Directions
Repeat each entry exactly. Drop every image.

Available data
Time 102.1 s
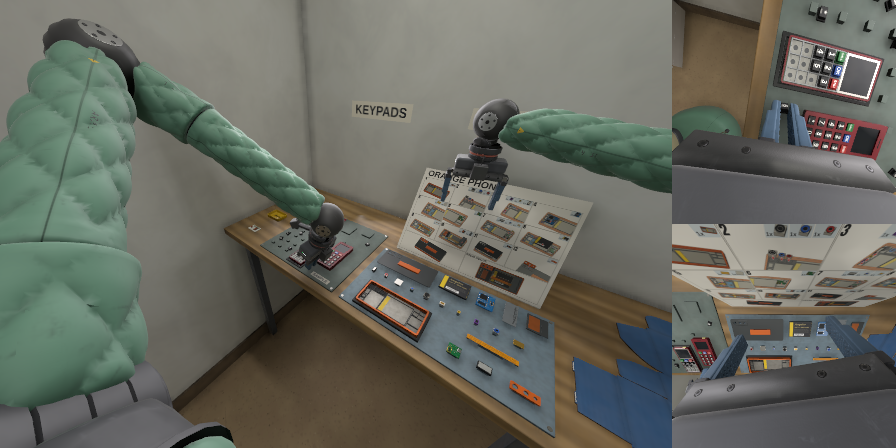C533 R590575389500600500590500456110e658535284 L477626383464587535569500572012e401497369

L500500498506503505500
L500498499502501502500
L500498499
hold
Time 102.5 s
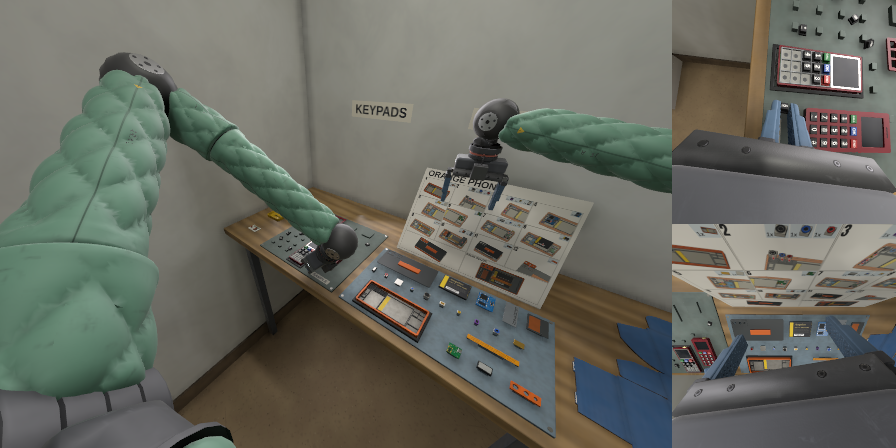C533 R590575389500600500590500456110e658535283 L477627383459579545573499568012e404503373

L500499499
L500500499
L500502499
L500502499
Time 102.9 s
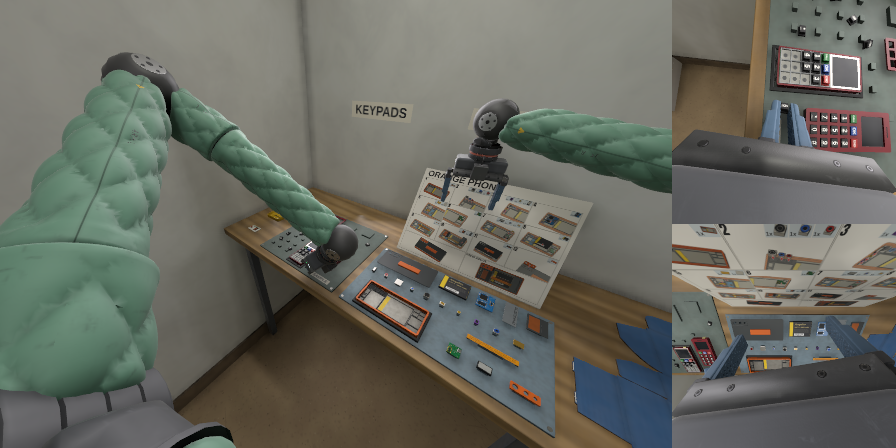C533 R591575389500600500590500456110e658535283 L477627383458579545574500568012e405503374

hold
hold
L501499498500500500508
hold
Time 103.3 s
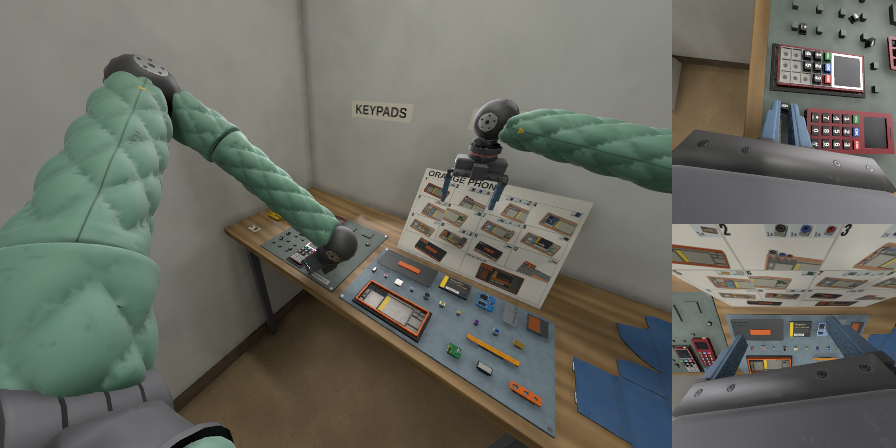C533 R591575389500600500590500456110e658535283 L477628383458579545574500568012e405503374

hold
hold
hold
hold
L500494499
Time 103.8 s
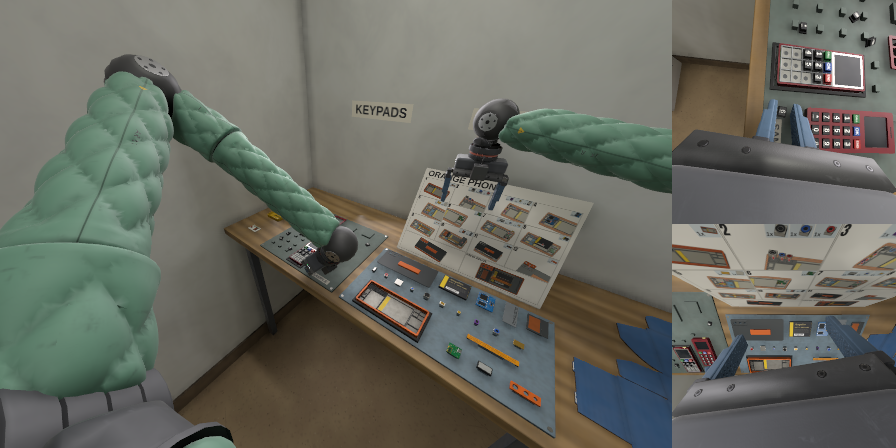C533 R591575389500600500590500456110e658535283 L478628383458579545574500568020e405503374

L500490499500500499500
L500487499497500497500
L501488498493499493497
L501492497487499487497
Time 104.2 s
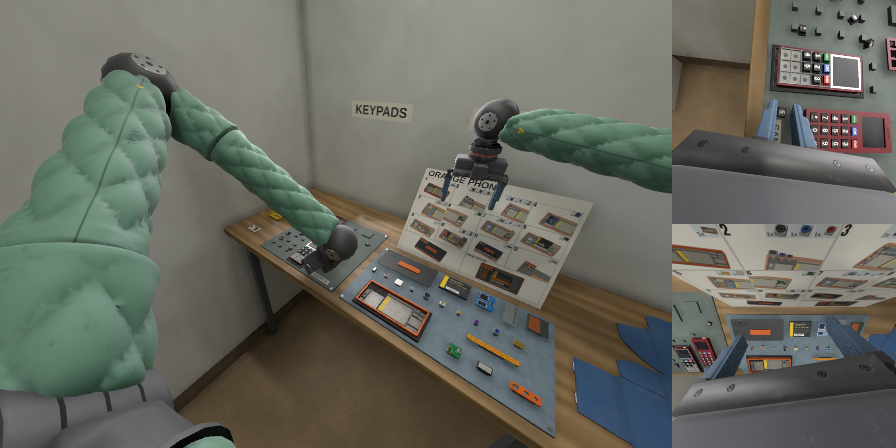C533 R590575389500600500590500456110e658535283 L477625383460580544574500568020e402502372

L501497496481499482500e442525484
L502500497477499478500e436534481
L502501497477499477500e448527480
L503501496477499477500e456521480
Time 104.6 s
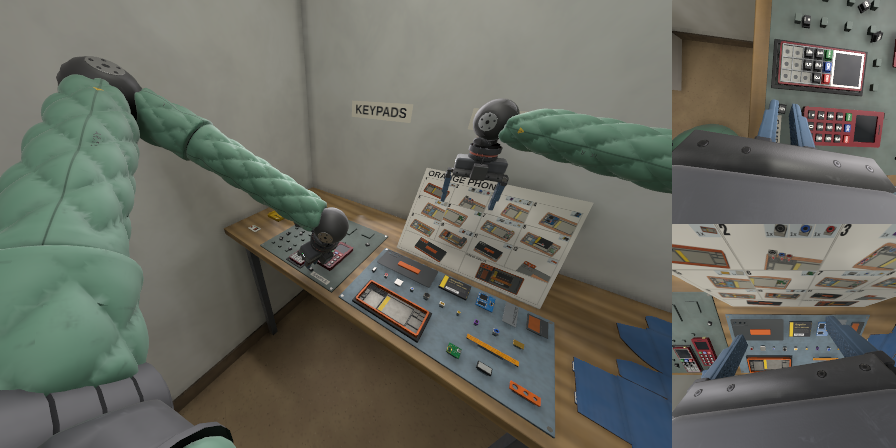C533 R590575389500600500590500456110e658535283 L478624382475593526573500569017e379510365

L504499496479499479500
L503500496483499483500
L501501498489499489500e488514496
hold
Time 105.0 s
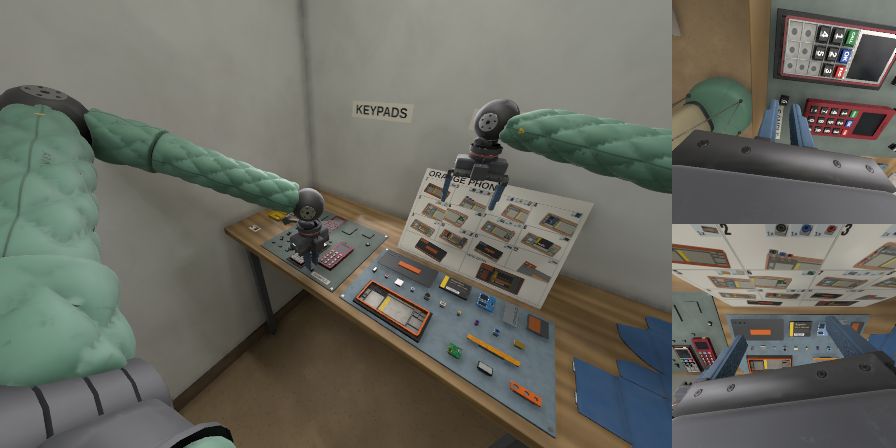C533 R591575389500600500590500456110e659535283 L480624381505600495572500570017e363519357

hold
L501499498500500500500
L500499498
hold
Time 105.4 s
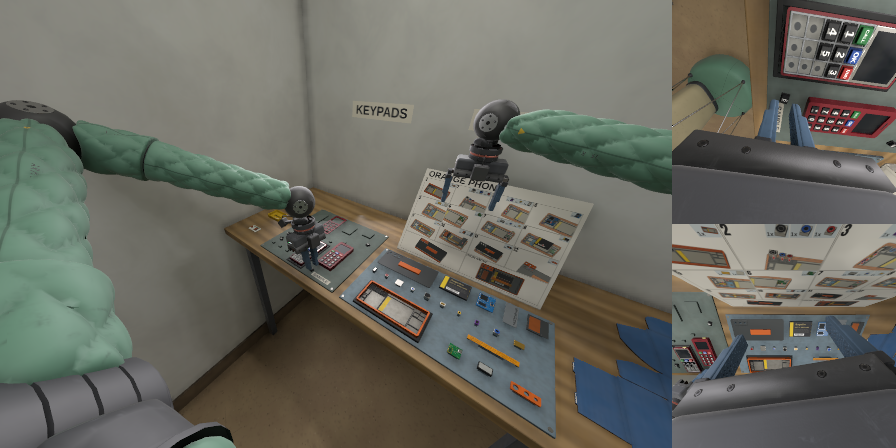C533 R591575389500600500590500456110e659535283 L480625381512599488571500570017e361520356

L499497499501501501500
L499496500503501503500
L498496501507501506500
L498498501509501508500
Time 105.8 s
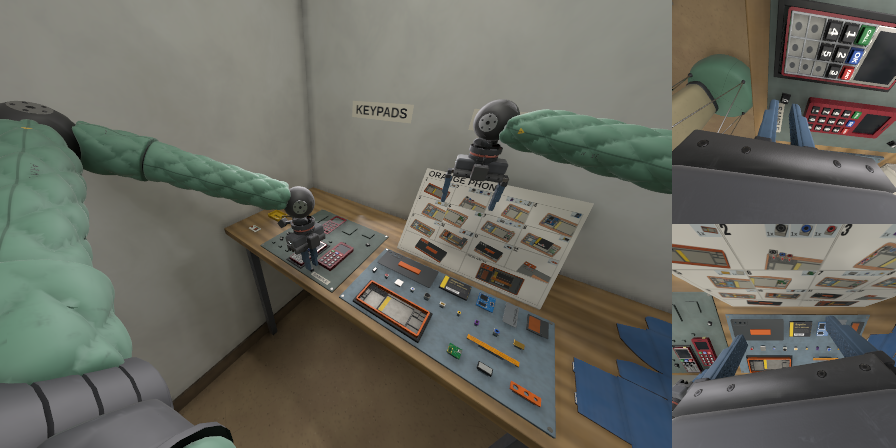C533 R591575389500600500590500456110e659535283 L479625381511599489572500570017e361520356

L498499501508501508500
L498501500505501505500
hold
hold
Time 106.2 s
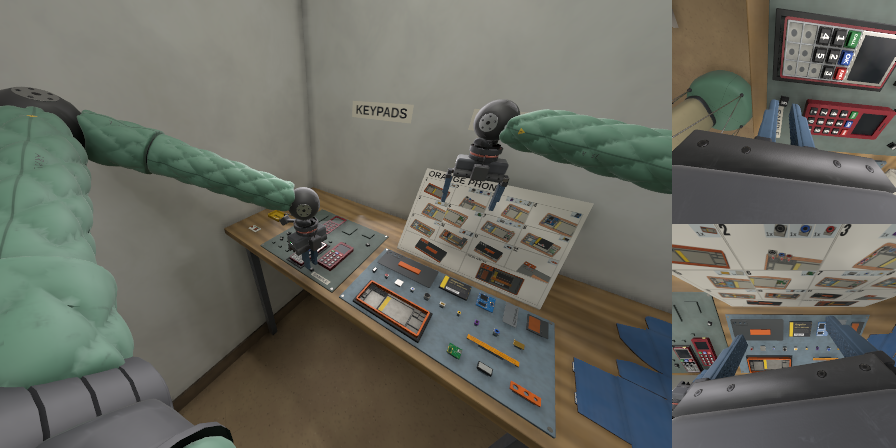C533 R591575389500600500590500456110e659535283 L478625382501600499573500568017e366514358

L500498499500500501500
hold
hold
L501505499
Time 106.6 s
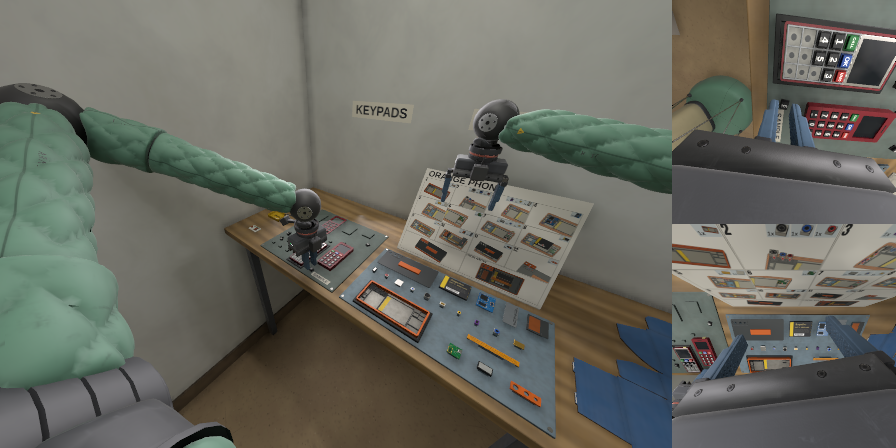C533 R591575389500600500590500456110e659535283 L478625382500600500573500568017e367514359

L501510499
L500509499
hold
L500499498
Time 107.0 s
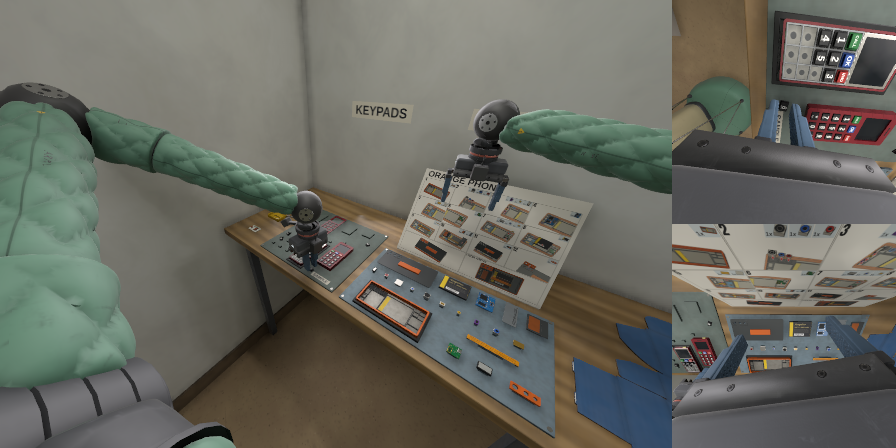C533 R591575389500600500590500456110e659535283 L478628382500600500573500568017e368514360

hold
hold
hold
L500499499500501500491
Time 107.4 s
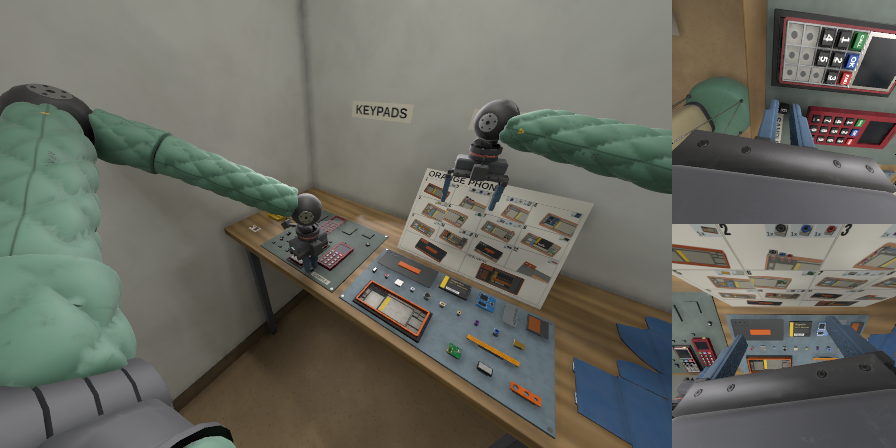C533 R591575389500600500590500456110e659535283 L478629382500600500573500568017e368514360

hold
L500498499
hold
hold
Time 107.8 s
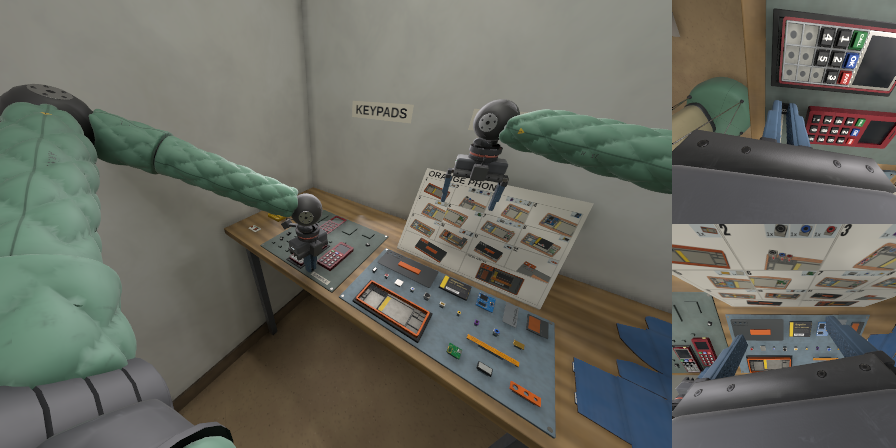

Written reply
Time 102.1 s
C533 R590575389500600500590500456110e658535284 L477626383464587535569500572012e401497369

L500500498506503505500
L500498499502501502500
L500498499
hold
Time 102.5 s
C533 R590575389500600500590500456110e658535283 L477627383459579545573499568012e404503373

L500499499
L500500499
L500502499
L500502499
Time 102.9 s
C533 R591575389500600500590500456110e658535283 L477627383458579545574500568012e405503374

hold
hold
L501499498500500500508
hold
Time 103.3 s
C533 R591575389500600500590500456110e658535283 L477628383458579545574500568012e405503374

hold
hold
hold
hold
L500494499
Time 103.8 s
C533 R591575389500600500590500456110e658535283 L478628383458579545574500568020e405503374

L500490499500500499500
L500487499497500497500
L501488498493499493497
L501492497487499487497
Time 104.2 s
C533 R590575389500600500590500456110e658535283 L477625383460580544574500568020e402502372

L501497496481499482500e442525484
L502500497477499478500e436534481
L502501497477499477500e448527480
L503501496477499477500e456521480
Time 104.6 s
C533 R590575389500600500590500456110e658535283 L478624382475593526573500569017e379510365

L504499496479499479500
L503500496483499483500
L501501498489499489500e488514496
hold
Time 105.0 s
C533 R591575389500600500590500456110e659535283 L480624381505600495572500570017e363519357

hold
L501499498500500500500
L500499498
hold
Time 105.4 s
C533 R591575389500600500590500456110e659535283 L480625381512599488571500570017e361520356

L499497499501501501500
L499496500503501503500
L498496501507501506500
L498498501509501508500
Time 105.8 s
C533 R591575389500600500590500456110e659535283 L479625381511599489572500570017e361520356

L498499501508501508500
L498501500505501505500
hold
hold
Time 106.2 s
C533 R591575389500600500590500456110e659535283 L478625382501600499573500568017e366514358

L500498499500500501500
hold
hold
L501505499
Time 106.6 s
C533 R591575389500600500590500456110e659535283 L478625382500600500573500568017e367514359

L501510499
L500509499
hold
L500499498
Time 107.0 s
C533 R591575389500600500590500456110e659535283 L478628382500600500573500568017e368514360

hold
hold
hold
L500499499500501500491
Time 107.4 s
C533 R591575389500600500590500456110e659535283 L478629382500600500573500568017e368514360

hold
L500498499
hold
hold
Time 107.8 s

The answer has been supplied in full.